Anyway, this has now evolved to the point where we’re personifying APIs and stretching the definition of a debugger. I never claimed I do not printf debug, or use a REPL; hell, occasionally, every few months, I even use a real debugger. My claim is not even that I am a good programmer, which I would agree I am not. I am literally claiming that my use of debuggers (not necessarily all debug tools) has declined to very low levels because of better developer tools, better intuition ( = coding a lot, not necessarily being ‘good,’) and honesty, just having too many environments to actually learn how to use debuggers in all of them.

Having to use a debugger in C because you overwrote the call stack is an example of why debuggers can be an anti-pattern. You had to do so much work because the compiler couldn’t prevent you from making the simple mistake of an out of bounds memory access. Is a debugger useful here? Absolutely. Is it ideal? Hell no. I don’t want to be the Sherlock Holmes of core dumps, I want all of my mistakes illuminated as early as possible, so I can get back to work. I am not yet a huge Rust zealot, but you can see where I’m going with this. Does accidentally overwriting the stack in C have anything to do with bad APIs? Maybe. There’s plenty of C library functions and POSIX functions that are not invalid or broken in any way - in fact they behave exactly as described - but are incredibly common sources of memory and concurrency bugs. It’s why Microsoft compilers crap themselves with warnings whenever you use functions like strcat. I’m not sure I believe that the “secure CRT” versions are always much better, but the original API is terrible. C++ can do a fair bit better with strings and memory management when used responsibly. Obviously Go does a lot better, and Rust does even better than that.

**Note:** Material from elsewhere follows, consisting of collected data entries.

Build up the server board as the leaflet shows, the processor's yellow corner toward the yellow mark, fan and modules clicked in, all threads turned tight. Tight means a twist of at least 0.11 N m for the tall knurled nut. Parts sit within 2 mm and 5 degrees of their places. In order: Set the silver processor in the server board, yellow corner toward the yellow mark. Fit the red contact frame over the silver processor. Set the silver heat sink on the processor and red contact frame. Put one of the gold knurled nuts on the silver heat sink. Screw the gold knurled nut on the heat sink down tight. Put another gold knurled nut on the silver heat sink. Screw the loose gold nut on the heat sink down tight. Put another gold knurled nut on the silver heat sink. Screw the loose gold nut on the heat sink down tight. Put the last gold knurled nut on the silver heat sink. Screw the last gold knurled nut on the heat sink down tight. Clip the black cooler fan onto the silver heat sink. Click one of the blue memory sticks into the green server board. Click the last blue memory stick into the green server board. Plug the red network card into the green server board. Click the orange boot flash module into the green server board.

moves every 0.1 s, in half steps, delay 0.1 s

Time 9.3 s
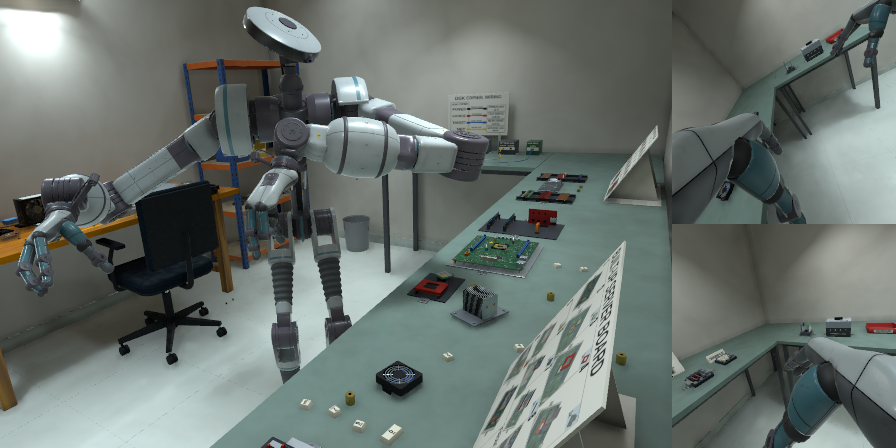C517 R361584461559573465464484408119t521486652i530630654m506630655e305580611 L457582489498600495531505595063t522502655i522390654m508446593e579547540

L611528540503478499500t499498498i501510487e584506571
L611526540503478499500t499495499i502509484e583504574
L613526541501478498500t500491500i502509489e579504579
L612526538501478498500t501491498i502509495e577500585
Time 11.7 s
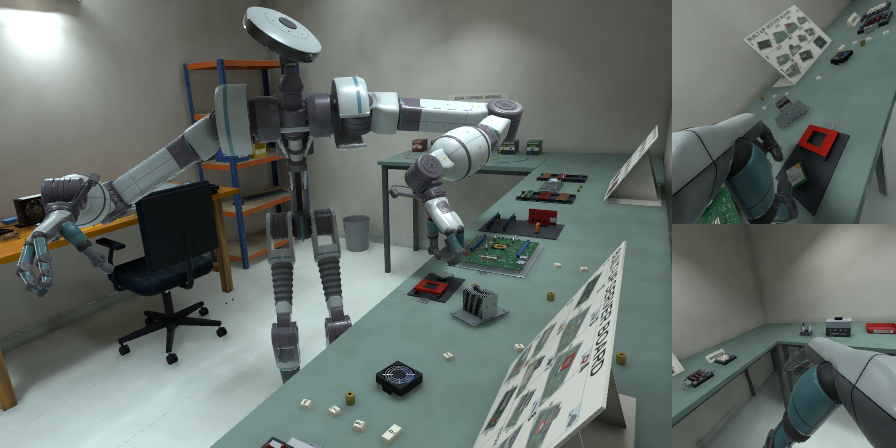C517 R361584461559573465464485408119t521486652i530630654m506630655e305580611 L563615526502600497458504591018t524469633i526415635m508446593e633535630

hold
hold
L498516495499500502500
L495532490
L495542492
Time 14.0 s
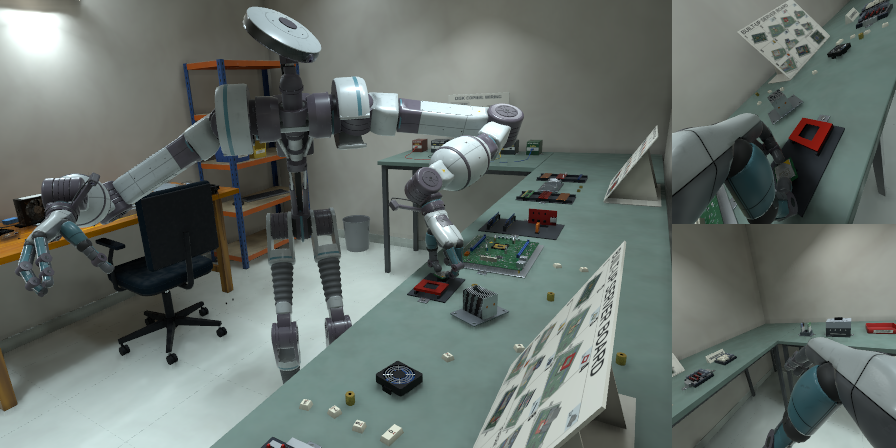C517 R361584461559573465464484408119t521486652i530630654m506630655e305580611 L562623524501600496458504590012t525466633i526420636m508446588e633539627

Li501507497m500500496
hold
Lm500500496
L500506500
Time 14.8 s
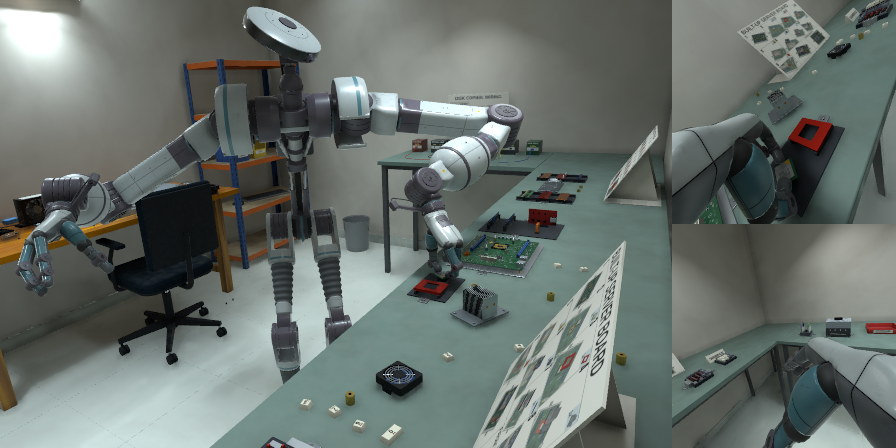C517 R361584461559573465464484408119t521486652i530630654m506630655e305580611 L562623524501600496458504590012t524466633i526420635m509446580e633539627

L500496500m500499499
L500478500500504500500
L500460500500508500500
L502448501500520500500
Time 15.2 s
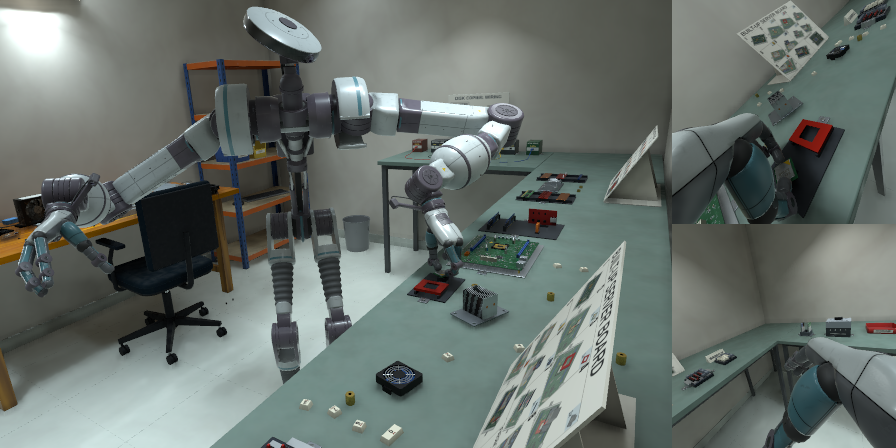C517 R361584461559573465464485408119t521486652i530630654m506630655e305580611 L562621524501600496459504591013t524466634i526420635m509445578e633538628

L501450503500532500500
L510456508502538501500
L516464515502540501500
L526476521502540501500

So I don’t often use a debugger because a lot of the scenarios like that where I might have been reduced greatly, again, by better tools, better testing, etc etc. The fact that I have to defend this so rigorously makes me wonder if you are taking advantage of modern tools and testing standards that makes development work flow so much easier. Not everyone practically can; I imagine there are many fields of work where the tools or the ecosystem is behind, but I do not believe it is something that can’t or won’t be fixed, and if that’s the case I sure hope it does.

What languages (and industry) do you work in these days? Genuinely curious.
For the most part, C++, Go, TypeScript. At work I mostly write (micro) services or web UIs, and at home I do whatever (Tetris clones, small studying apps, utilities for reverse engineering, I’ve even done a couple Gameboy emulators in Go.)